Article
Corporate Image

Corporate Branding As a Source For Employees' Moral Identity Work

Date: 2017
Author: Philipp Wegerer
Contributor: eb™ Research Team

There is a growing interest on the moral dimension of consumption (Luedicke, Thompson and Giesler 2010, Belk 1988; Arnold and Thompson 2005; Holt, 2002, 2006, Caruana and Crane 2008) and the ethical dimension of branding (Palazzo and Basu 2007, Land and Taylor 2010, Jeanes 2013, Arvidsson 2005). The present study engages in this discussion and sets the focus of inquiry onto how brands effect the ‘self’ of employees. It studies how the ethical branding of a chocolate company becomes a key resource for employee identity work. The ethical dimension of consumption and the ambivalent moral nature of brands gained increasing attention over the past years. There is an extensive critical literature that has highlighted the role of branding in the manipulation of consumers (Klein 2000, Curana and Crane 2008), and the role of brands in various consumption practices such as ‘brand avoidance’ (Lee and Conroy 2009) and ‘antibrand activism’ (Palazzo and Basu 2007), free labour (Arvidsson 2005, 2015, Cova and Dalli 2009, Curana and Crane 2008, Land and Taylor 2010), and in terms of managerial control and organizational culture (Jeanes 2013, Klein 2000, Willmott 2010). The question how branding conceptually relates to employee identity still a matter of discussion. The study draws on social identity theory (Giddens 1991, Watson 2008) and organization theory (Alvesson and Willmott 2002) in order to link the concept of self-identity with the concept of corporate brands.
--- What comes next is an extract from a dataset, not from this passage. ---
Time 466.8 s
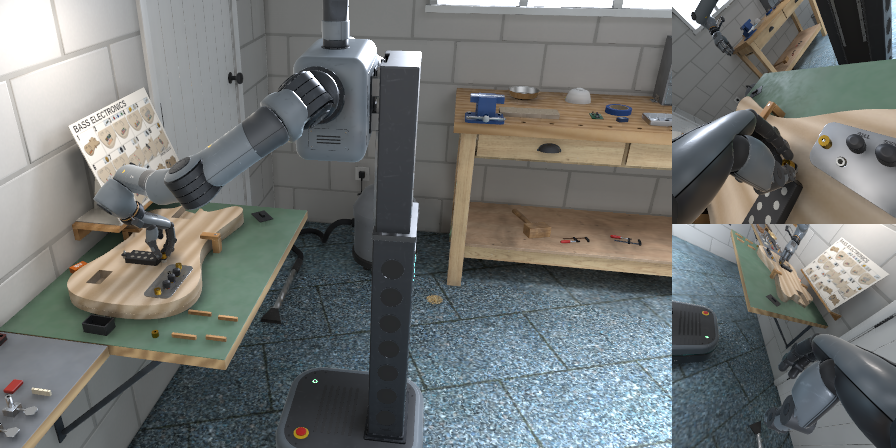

This perspective highlights how corporate brands can transform discourses in society into coherent brand-stories, which can be understood as meaningful social identities used by employees in their identity work. The paper then presents a case study which illuminates the various ways by which a corporate brand informs and affects employee identity work. The findings show the crucial importance of moral stories in the branding process and furthermore their significance in framing the moral superiority of employees who draw upon these stories in their identity work.